Entertainment

Woody Harrelson Will Play Acid Genius Tim Leary in a New Show, Because of Course

Harrelson has long been a frontrunner to play fellow LSD pioneer Ken Kesey.
Timothy Leary and Woody Harrelson
Photos via Wikicommons

Woody Harrelson has been a frontrunner to play Ken Kesey in Gus Van Sant's extremely-overdue adaptation of The Electric Kool-Aid Acid Test for over a decade now, but it looks like Harrelson has decided to tackle another LSD pioneer in the meantime: the actor just signed on to play Timothy Leary in a new miniseries.

On Monday, Deadline announced that Harrelson will star in an adaptation of Bill Minutaglio and Steven L. Davis's book, The Most Dangerous Man in America, about Leary's years as a fugitive from the FBI in the early 1970s. The project is penned by Luke Davies, the guy behind Hulu's recent Catch-22 adaptation, who will also executive produce the project alongside Harrelson.

The project seems pretty natural, since Timothy Leary's entire life has been primed for a biopic treatment, from his early experiments with psychedelics as a Harvard psychology professor in the early 1960s and beyond. His famous Harvard Psilocybin Project eventually got him kicked out of Harvard, so he moved the operation down to Zihuatanejo, Mexico, until the Mexican government kicked him out, so he hoofed it to a big mansion in upstate New York until the FBI started raiding the place and, well, you get the idea.

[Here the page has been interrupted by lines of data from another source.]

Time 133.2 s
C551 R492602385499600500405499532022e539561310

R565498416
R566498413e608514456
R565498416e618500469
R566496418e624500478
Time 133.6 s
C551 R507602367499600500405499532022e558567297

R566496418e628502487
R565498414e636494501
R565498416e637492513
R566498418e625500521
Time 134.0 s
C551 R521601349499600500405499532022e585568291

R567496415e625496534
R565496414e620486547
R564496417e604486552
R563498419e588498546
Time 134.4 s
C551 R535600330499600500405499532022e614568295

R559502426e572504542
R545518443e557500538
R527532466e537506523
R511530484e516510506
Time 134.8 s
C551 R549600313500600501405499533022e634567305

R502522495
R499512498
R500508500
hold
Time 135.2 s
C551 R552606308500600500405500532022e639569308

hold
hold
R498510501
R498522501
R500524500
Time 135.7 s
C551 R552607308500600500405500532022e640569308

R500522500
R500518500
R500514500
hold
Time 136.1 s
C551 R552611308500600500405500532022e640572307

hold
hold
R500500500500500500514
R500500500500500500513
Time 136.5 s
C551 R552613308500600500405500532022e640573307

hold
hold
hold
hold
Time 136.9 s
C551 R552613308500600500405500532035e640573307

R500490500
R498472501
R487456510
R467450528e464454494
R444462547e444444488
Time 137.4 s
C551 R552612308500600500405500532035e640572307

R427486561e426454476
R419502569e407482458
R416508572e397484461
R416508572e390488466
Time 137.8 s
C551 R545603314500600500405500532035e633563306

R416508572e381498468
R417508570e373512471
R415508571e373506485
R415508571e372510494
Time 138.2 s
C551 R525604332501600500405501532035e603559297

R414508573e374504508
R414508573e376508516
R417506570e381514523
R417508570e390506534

The man was a counterculture icon who managed to consistently piss off the establishment for just about the entire second half of the 20th century, but none of his exploits were quite as wild as his infamous prison break and globe-spanning run as a fugitive, so it makes sense that the series will focus in on that particularly bonkers chapter of his life. In 1970, after Leary was sentenced to ten years in prison on marijuana charges, Leary staged a prison break with help from the Weather Underground and spent almost two and a half years on the drug-fueled lam, hiding out with the Black Panthers in Algeria and eventually fleeing from Nixon and the FBI around Europe and eventually into the Middle East, where he was finally caught in Afghanistan in 1972.

As of now, there's no network attached to The Most Dangerous Man in America yet, but with this kind of source material, someone is bound to pick it up soon. Harrelson and Davies would have to work pretty hard to mess this one up. Hopefully this will inspire Gus Van Sant to finally get The Electric Kool-Aid Acid Test off the ground.